The rise of our entrepreneurial society, the information economy, global capitalism, and modern prosperity are all inextricably linked together with the cultivation, dissemination, and management of knowledge. Increasingly, knowledge itself and the transfer of knowledge, are widely recognized as the key factors in long-term economic growth.
Many consider this pivotal role of knowledge to be a new development, but, in fact, knowledge has always been a critical driver of economic growth. The roots of today’s “knowledge economy” can be traced back to the beginning of the Industrial Revolution when society first learned how to create, organize, and exchange useful knowledge.
Scientific Thinking and the Spread of Invention
Interestingly, prior to the Industrial Revolution, periods of invention did not create sustained economic growth in society. For example, population increased with the growth of agricultural yields, but the standard of living remained nearly equivalent for centuries. It was not until the 18th and 19th centuries that invention, for the first time, flourished and drove continuous economic growth.
The Industrial Revolution was categorically different from everything that preceded it because knowledge became a driver of economic growth. Previously, invention had occurred intermittently. But because the inventor lacked any real understanding of why things worked, knowledge of any single invention generally failed to spread to others or drive notable economic progress.

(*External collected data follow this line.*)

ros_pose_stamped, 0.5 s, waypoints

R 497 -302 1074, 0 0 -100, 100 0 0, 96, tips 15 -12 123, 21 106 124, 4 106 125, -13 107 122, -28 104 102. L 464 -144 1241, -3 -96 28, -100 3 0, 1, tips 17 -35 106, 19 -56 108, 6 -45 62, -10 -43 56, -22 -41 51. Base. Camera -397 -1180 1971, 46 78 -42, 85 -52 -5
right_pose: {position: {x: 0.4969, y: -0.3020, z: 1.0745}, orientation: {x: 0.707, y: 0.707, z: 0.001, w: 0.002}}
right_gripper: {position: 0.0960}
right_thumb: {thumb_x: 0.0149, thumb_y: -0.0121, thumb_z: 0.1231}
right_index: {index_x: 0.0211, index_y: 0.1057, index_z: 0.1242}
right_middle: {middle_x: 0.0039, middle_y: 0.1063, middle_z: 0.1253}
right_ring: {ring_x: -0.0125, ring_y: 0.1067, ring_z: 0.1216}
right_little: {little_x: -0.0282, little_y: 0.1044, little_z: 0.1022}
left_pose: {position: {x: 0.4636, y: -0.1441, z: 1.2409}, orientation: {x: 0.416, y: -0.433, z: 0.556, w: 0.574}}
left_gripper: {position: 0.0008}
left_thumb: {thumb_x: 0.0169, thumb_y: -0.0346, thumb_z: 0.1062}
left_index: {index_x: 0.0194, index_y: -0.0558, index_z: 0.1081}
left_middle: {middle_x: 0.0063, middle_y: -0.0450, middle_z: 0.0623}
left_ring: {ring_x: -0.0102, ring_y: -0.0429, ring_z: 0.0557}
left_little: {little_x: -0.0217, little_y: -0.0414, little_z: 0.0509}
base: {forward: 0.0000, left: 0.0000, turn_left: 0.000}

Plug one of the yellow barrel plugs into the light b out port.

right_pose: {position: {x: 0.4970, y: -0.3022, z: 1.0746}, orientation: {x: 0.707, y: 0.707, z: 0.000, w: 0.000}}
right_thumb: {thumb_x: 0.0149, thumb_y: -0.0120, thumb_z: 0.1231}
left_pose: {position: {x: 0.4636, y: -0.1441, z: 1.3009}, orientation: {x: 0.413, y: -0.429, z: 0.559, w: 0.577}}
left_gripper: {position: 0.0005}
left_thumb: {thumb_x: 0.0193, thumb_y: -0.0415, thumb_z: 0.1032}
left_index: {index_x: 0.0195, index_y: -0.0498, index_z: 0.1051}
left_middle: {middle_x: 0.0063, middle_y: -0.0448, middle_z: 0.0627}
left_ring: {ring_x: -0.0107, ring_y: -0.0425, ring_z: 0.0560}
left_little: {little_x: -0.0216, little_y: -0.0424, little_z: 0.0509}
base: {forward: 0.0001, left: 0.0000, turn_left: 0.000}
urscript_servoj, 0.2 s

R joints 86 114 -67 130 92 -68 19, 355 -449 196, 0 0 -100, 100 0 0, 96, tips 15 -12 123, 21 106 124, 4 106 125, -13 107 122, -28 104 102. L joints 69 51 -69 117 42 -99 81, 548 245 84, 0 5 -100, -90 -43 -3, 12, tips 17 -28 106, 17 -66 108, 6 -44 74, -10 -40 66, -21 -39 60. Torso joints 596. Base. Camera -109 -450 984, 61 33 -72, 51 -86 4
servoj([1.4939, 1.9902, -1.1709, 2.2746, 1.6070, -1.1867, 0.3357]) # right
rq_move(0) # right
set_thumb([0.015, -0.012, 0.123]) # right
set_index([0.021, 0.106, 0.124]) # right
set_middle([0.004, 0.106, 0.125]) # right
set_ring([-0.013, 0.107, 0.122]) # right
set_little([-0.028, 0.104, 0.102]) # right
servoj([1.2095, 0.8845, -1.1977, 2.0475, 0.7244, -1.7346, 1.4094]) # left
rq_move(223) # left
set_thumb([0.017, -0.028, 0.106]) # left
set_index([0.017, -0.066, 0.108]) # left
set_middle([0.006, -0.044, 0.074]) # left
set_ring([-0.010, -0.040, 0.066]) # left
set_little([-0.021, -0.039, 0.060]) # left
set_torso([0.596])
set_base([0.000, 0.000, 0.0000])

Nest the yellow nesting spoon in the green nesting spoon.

During the Middle Ages, individuals, through trial and error, discovered and produced many isolated inventions. However, these early inventors weren’t able to articulate their inventions nor develop general theories that could explain and extend their success to other and further invention. For example, medieval inventors could not generalize from a water wheel to the “theory of hydraulics.” Thus, while others may have discovered or copied a water wheel, it was without a comprehension of the knowledge behind the invention. It worked, but inventors didn’t really understand why it worked, so they couldn’t expand their know-how to create other inventions.
During the 18th century, with the beginning of scientific reasoning and the recognition of causality, thinkers and inventors began to understand why techniques and inventions worked. Soon, previously held truths began to be questioned and revised as new ideas emerged, yielding an intellectual and cultural dynamism that led to widespread innovation and entrepreneurial activity. As this cultural dynamic gained momentum, early scientists, thinkers, inventors, and practitioners all began to generalize and share the emerging knowledge, collecting together their practices and principles and creating some of the first encyclopedias, handbooks, and periodicals of “useful knowledge” that spread new knowledge across society.
Without widely applicable scientific theories and a knowledge base, it was unlikely that one invention would stimulate other inventions. Fertilizer offers a good example. Fertilizer has been used since antiquity, but, before the 19th century farmers did not know that nitrogen was a crucial ingredient of agricultural success, nor did they know how it got into the soil. Thus, after harvesting, they cleared their fields with slash and burn technology, thereby releasing the nutrients into the air rather than returning them to the soil. Once the role of nitrogen was discovered, scientists were able to develop synthetic fertilizers to significantly improve upon farming practices.
Innovation and Knowledge Management
With the development of propositional knowledge, causal relations, and scientific generalizations it became possible to turn science into knowledge and for knowledge to drive invention. Soon all knowledge began to be mined for its extended, practical applications.
Since the advent of the Industrial Revolution, discoveries and inventions have continued to build bridges, creating and applying knowledge to drive economic growth and prosperity. Today, epitomized by the new discipline of knowledge management and its technologically enabled practices such as patent mapping and the computerized review of vast areas of knowledge, knowledge and know-how are being aggressively optimized.
What began in the United States during the 18th century with the first patent issued in 1790, has exponentially compounded into over seven million patents today, and the foundations for a global economy that promises further growth through innovation and the increasingly sophisticated management of knowledge.